Born in 1931, Clarence Avant spent his early years in Greensboro, North Carolina, one of eight children raised by a single mother, and he dropped out of high school to move north. A friend from North Carolina helped him find work managing a lounge in Newark, New Jersey, and he soon got to know Glaser, whose clients ranged from Louis Armstrong to Barbra Streisand, not to mention Al Capone. Through Glaser, Avant found himself in places where Black people rarely had been permitted.
“Mr. Glaser would have me go with him to these dog shows,” Avant told Variety in 2016. “And you’ve got to imagine I was the only Black person at the goddamn dog show. He also had these 16 seats behind the visiting dugout at Yankee Stadium, and whenever he’d take me I would try to walk to the back row, and he’d grab me and say, ‘Goddamn it, sit your ass up here with me.’”

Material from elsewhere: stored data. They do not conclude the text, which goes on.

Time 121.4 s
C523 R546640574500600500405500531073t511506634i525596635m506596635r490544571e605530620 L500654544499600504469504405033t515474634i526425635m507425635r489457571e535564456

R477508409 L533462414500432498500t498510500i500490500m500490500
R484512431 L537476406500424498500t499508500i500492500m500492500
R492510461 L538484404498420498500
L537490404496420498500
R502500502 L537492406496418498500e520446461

Avant became especially close to Jones, their bond formed through a missed record deal. It was the early 1960s, and Jones was a vice president at Mercury Records, one of the industry’s few Black executives. Avant was representing jazz musician Jimmy Smith and had heard that Mercury recently signed Dizzy Gillespie for $100,000. For Smith, Avant aimed much higher, closer to half a million.
“Are you smoking Kool-Aid?” Jones would remember saying to Avant, who then negotiated with Verve Records.
“He went and got the deal,” Jones, whose collaborations with Avant would include the TV series “Heart and Soul” and the feature film “Stalingrad,” told Billboard in 2006. “I respected him for that.”
As he rose in the entertainment industry, Avant became more active politically. He was an early supporter of Tom Bradley, the first Black mayor of Los Angeles, and served as executive producer of “Save the Children,” a 1973 documentary about a concert fundraiser for the Rev. Jesse Jackson’s “Operation PUSH.” Three years earlier, when he learned that the civil rights leader Andrew Young was running for Congress, in Georgia, he gave him a call.
“He said, ‘In Georgia, you’re running for Congress?’” Young later told CNN. “He said, ‘Well, if you’re crazy enough to run, I’m crazy enough to help you.’”
Avant, whom Young had never met, offered to bring in Isaac Hayes and other entertainers for a benefit and arrange for it to be held at the baseball stadium in Atlanta.
Young had forgotten about their conversation when, a month later, signs promoting the show appeared around town.
“We had about 30,000 people in the pouring down rain,” Young said. “And he never sent us a bill.”